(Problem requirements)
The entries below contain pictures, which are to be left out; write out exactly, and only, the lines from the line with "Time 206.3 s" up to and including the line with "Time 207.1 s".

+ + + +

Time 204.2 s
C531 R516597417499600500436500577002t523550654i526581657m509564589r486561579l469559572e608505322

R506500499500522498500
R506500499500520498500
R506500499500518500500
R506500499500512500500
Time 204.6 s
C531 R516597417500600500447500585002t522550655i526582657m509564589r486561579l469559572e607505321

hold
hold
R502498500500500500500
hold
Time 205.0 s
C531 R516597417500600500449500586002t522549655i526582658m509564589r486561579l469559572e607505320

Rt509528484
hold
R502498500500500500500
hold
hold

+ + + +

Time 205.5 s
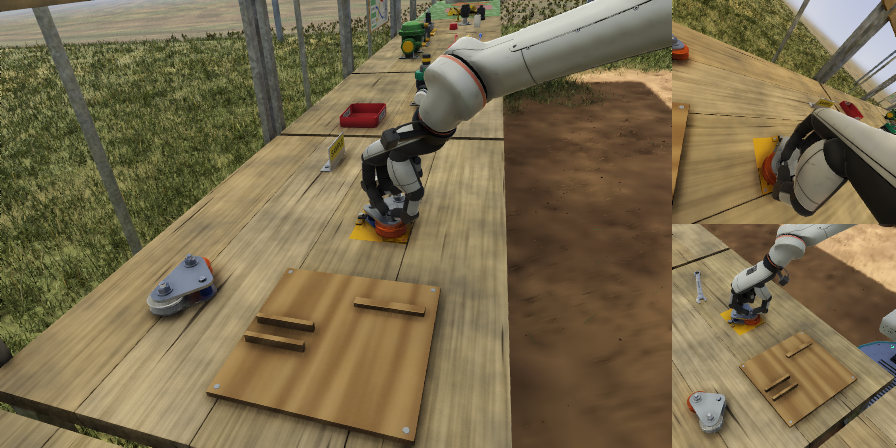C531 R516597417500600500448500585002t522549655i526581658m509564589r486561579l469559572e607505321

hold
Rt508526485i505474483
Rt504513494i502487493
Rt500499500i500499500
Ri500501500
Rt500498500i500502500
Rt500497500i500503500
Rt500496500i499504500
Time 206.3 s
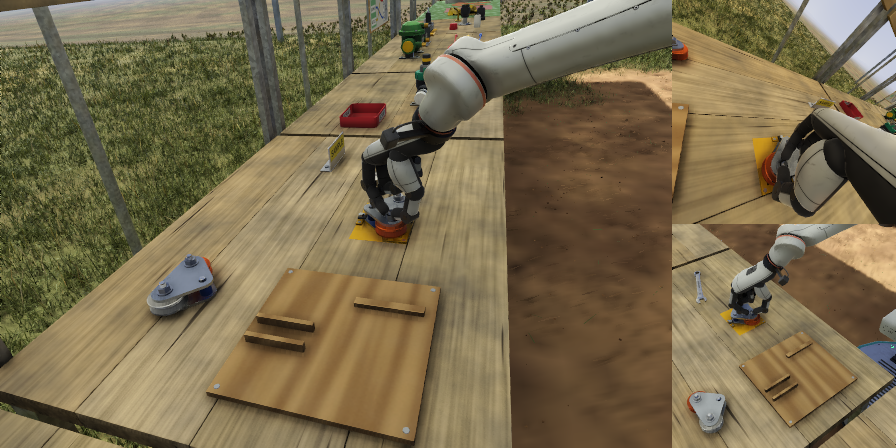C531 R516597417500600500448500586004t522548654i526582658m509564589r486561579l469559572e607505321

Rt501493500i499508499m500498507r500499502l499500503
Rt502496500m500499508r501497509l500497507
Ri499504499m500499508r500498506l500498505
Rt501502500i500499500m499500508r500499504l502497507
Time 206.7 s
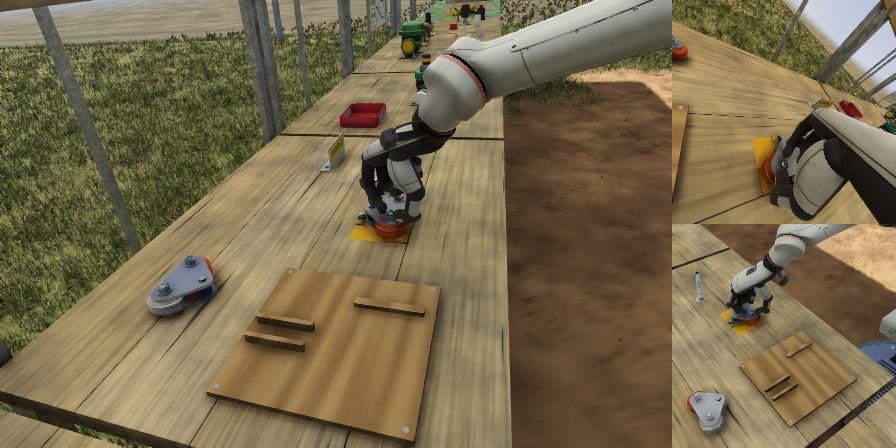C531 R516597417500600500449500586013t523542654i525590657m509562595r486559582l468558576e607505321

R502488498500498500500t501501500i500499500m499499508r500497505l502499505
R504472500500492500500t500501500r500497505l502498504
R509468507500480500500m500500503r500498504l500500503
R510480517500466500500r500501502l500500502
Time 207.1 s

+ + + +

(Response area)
Time 206.3 s
C531 R516597417500600500448500586004t522548654i526582658m509564589r486561579l469559572e607505321

Rt501493500i499508499m500498507r500499502l499500503
Rt502496500m500499508r501497509l500497507
Ri499504499m500499508r500498506l500498505
Rt501502500i500499500m499500508r500499504l502497507
Time 206.7 s
C531 R516597417500600500449500586013t523542654i525590657m509562595r486559582l468558576e607505321

R502488498500498500500t501501500i500499500m499499508r500497505l502499505
R504472500500492500500t500501500r500497505l502498504
R509468507500480500500m500500503r500498504l500500503
R510480517500466500500r500501502l500500502
Time 207.1 s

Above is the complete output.